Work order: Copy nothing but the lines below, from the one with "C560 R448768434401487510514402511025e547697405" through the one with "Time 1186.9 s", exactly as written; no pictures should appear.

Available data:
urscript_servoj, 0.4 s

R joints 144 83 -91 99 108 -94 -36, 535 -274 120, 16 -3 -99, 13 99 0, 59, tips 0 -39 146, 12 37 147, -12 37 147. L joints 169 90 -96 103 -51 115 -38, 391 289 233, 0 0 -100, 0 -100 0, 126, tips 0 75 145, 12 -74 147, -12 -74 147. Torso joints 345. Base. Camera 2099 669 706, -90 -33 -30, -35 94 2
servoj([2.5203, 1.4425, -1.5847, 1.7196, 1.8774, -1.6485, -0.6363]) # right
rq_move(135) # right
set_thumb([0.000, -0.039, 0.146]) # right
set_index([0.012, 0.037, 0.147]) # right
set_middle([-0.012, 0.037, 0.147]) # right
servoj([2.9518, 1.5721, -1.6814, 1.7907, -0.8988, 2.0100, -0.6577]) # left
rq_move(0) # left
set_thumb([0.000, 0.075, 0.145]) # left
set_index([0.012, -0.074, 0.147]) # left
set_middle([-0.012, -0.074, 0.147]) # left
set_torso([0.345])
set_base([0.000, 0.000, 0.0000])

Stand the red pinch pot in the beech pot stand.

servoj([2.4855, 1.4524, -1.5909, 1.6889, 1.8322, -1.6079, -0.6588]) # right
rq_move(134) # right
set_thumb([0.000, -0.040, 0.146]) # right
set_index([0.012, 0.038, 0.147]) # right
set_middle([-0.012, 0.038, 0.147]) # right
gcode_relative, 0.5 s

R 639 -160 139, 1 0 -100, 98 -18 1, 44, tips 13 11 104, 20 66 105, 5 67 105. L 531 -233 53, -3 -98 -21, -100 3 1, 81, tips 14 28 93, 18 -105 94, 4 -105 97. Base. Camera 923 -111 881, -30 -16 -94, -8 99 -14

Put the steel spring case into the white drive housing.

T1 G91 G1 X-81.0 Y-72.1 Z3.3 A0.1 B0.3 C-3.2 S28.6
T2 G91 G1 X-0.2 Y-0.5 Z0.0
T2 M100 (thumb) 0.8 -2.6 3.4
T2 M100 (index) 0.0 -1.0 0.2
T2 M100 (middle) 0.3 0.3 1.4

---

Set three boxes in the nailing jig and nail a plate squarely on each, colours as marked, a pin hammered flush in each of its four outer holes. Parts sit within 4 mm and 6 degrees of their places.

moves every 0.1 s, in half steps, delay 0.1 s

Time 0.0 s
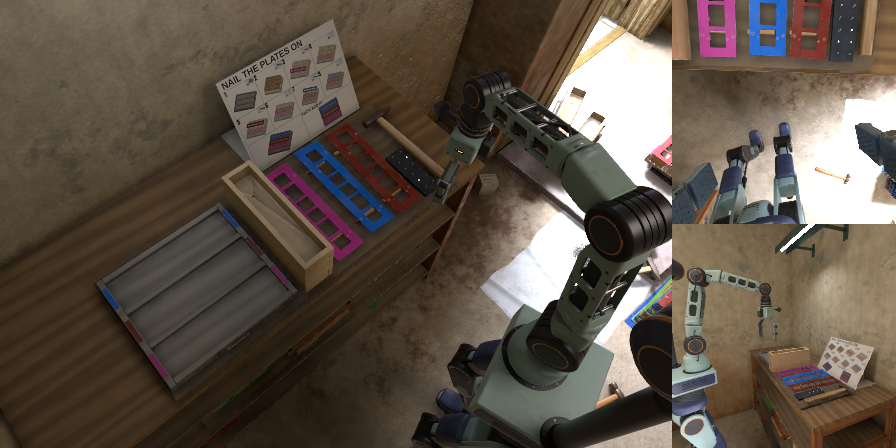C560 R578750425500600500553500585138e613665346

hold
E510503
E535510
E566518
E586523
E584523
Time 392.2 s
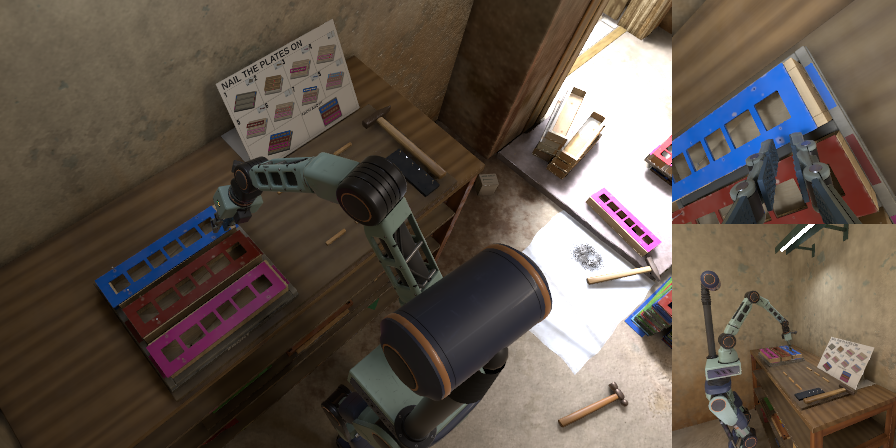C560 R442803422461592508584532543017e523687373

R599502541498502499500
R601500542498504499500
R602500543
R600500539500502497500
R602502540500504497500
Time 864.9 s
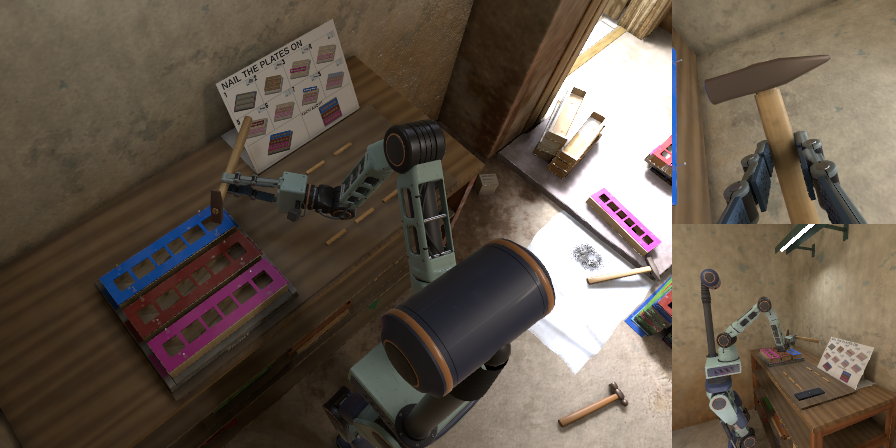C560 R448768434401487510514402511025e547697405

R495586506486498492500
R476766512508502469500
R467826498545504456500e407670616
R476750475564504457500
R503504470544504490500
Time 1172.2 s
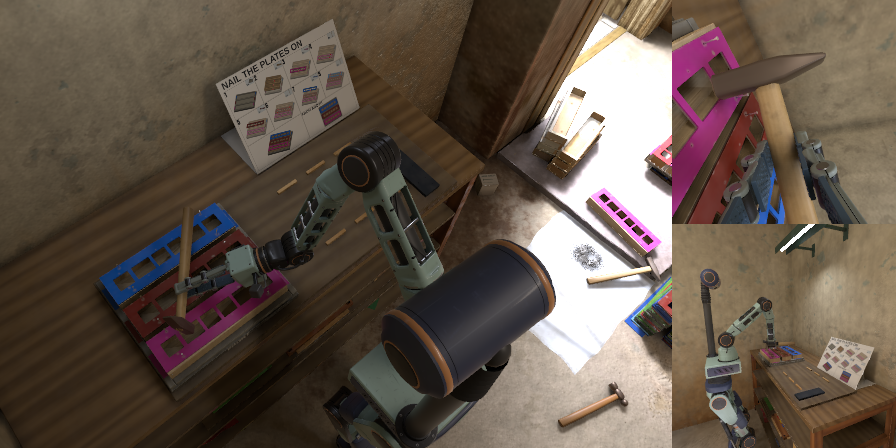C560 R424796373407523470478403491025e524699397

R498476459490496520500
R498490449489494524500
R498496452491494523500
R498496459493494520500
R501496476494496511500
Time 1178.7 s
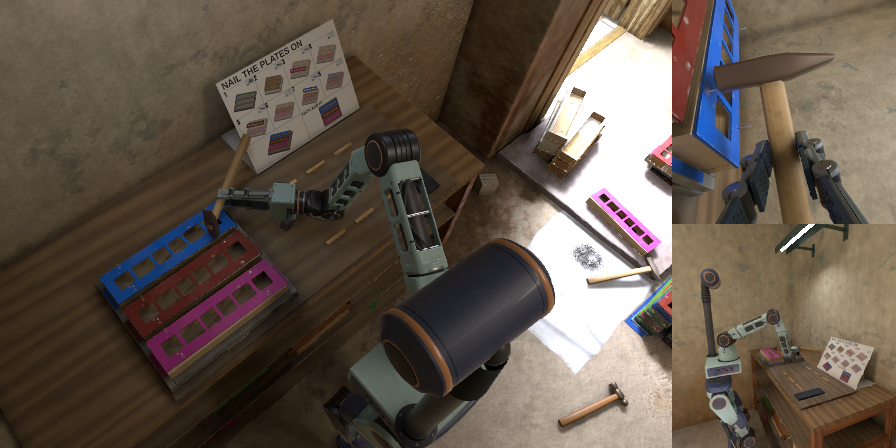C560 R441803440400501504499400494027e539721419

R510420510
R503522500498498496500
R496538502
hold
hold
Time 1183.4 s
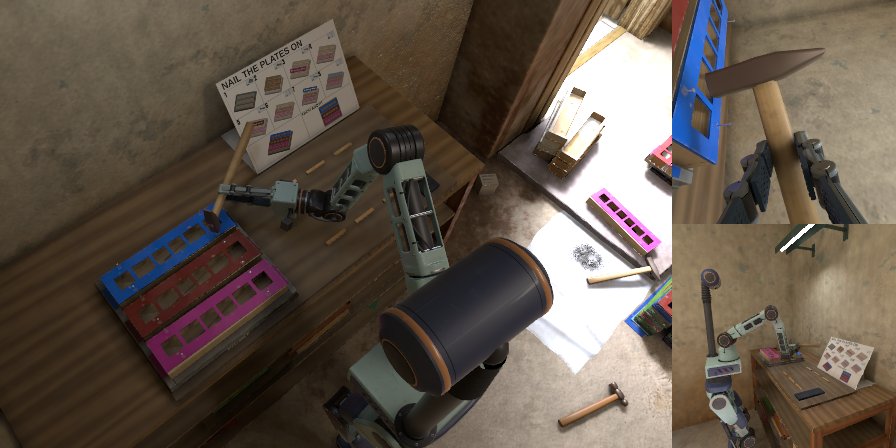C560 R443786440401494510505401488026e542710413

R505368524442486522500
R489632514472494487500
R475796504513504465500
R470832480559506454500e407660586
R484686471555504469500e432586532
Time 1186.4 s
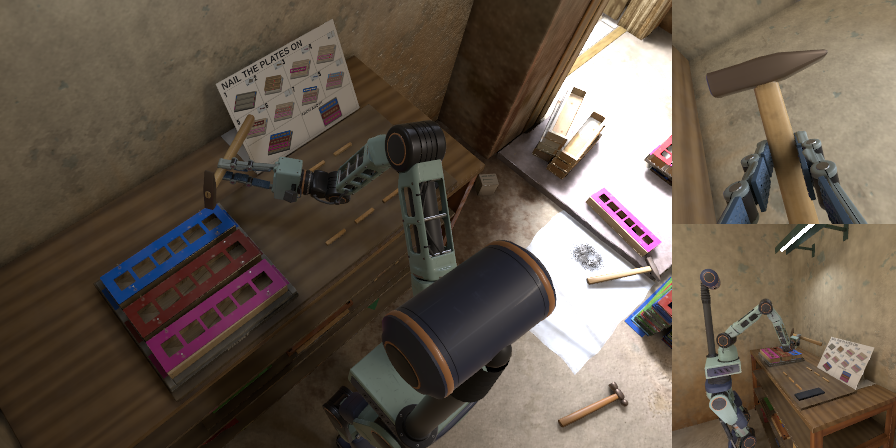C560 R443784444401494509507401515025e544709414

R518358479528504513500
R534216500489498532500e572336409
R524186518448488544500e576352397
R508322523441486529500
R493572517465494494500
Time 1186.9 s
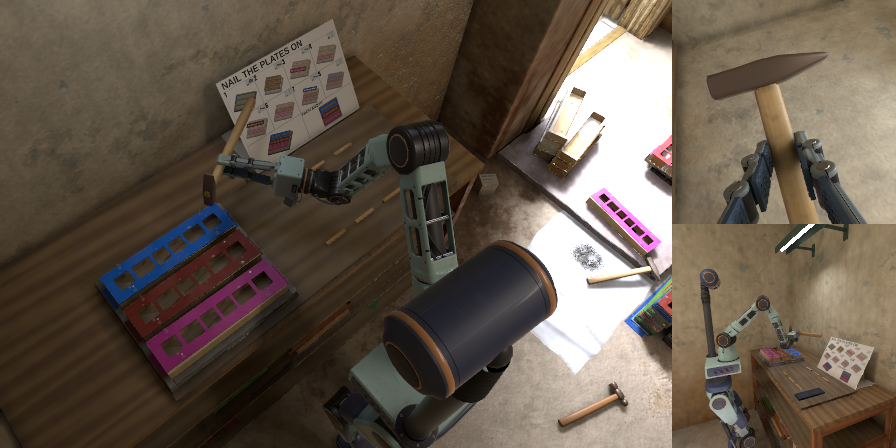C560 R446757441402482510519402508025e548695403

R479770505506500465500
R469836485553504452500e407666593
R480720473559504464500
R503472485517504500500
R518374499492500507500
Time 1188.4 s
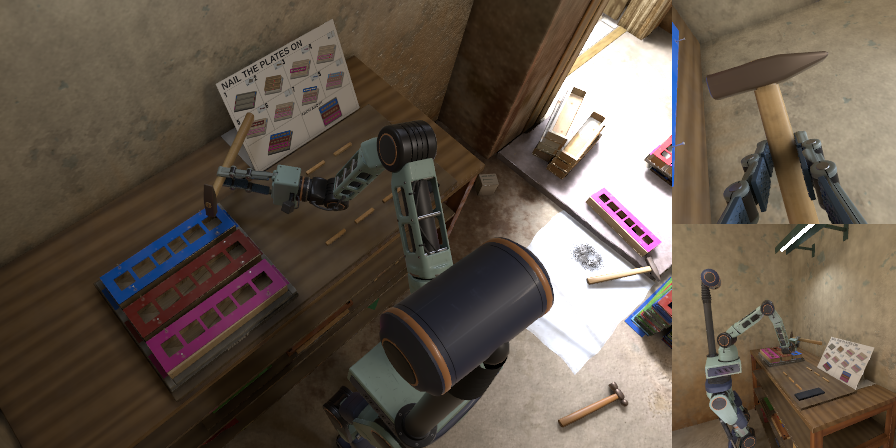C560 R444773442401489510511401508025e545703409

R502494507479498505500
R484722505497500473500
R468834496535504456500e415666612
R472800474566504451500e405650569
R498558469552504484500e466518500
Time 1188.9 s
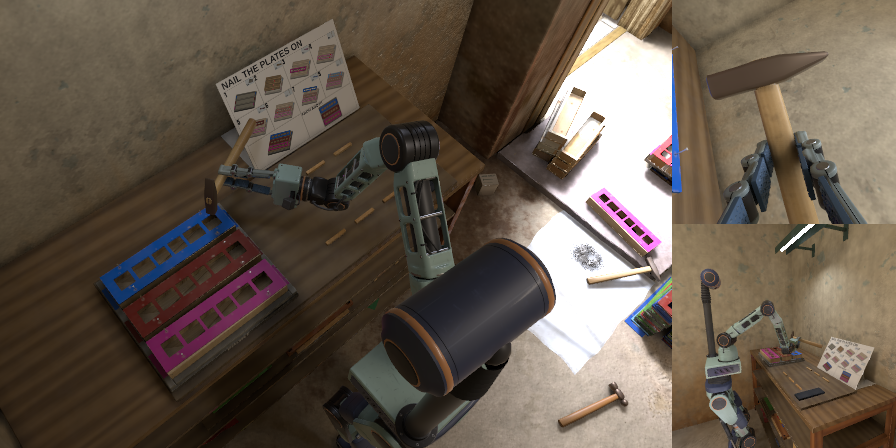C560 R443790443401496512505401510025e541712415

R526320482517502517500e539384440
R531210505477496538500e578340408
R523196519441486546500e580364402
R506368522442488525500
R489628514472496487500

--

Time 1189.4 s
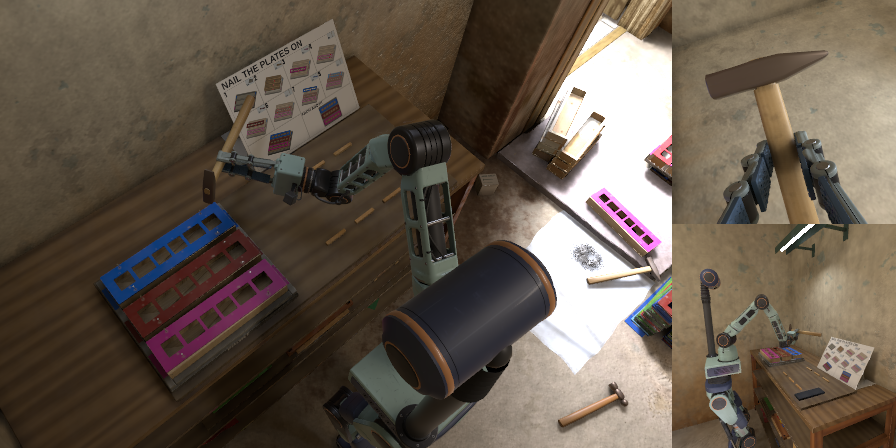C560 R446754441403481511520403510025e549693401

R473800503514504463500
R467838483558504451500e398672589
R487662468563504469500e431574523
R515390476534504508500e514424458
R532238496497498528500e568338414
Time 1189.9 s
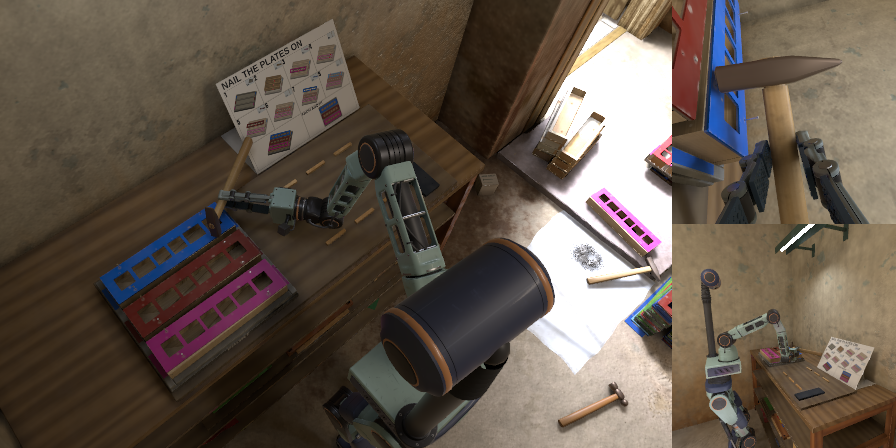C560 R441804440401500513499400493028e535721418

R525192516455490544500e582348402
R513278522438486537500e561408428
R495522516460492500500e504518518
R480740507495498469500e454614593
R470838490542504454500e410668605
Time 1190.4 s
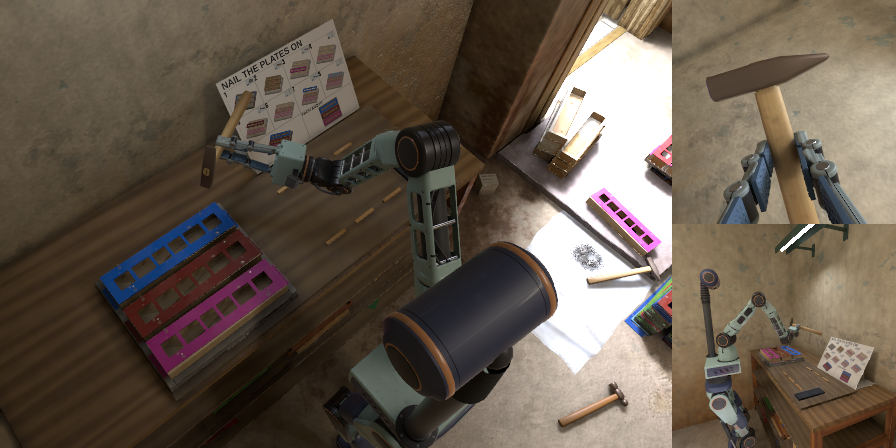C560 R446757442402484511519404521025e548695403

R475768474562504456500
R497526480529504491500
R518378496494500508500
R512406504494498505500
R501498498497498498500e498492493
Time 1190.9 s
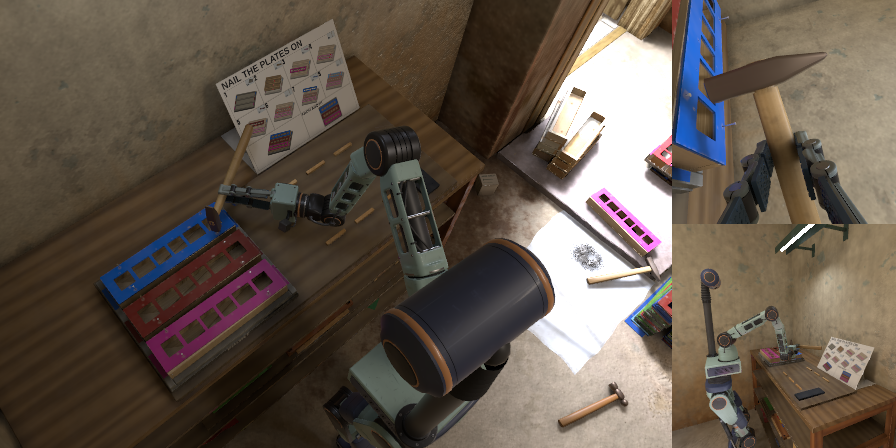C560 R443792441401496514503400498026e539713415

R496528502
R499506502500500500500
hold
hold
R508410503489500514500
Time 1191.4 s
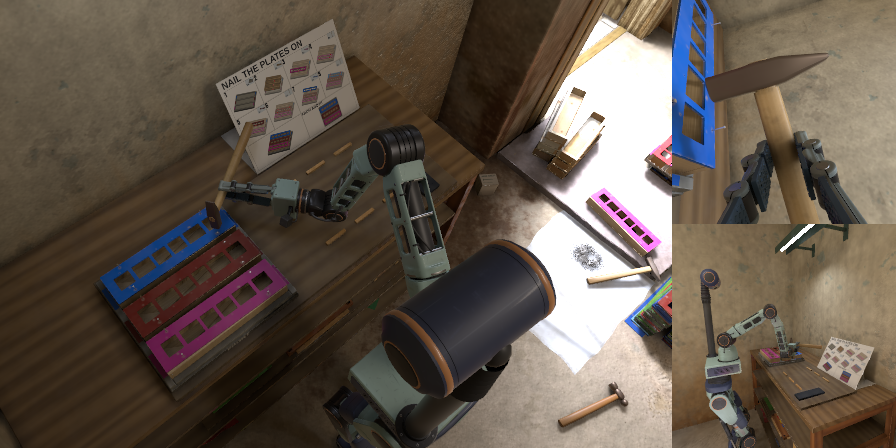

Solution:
C560 R448768434401487510514402511025e547697405

R495586506486498492500
R476766512508502469500
R467826498545504456500e407670616
R476750475564504457500
R503504470544504490500
Time 1172.2 s
C560 R424796373407523470478403491025e524699397

R498476459490496520500
R498490449489494524500
R498496452491494523500
R498496459493494520500
R501496476494496511500
Time 1178.7 s
C560 R441803440400501504499400494027e539721419

R510420510
R503522500498498496500
R496538502
hold
hold
Time 1183.4 s
C560 R443786440401494510505401488026e542710413

R505368524442486522500
R489632514472494487500
R475796504513504465500
R470832480559506454500e407660586
R484686471555504469500e432586532
Time 1186.4 s
C560 R443784444401494509507401515025e544709414

R518358479528504513500
R534216500489498532500e572336409
R524186518448488544500e576352397
R508322523441486529500
R493572517465494494500
Time 1186.9 s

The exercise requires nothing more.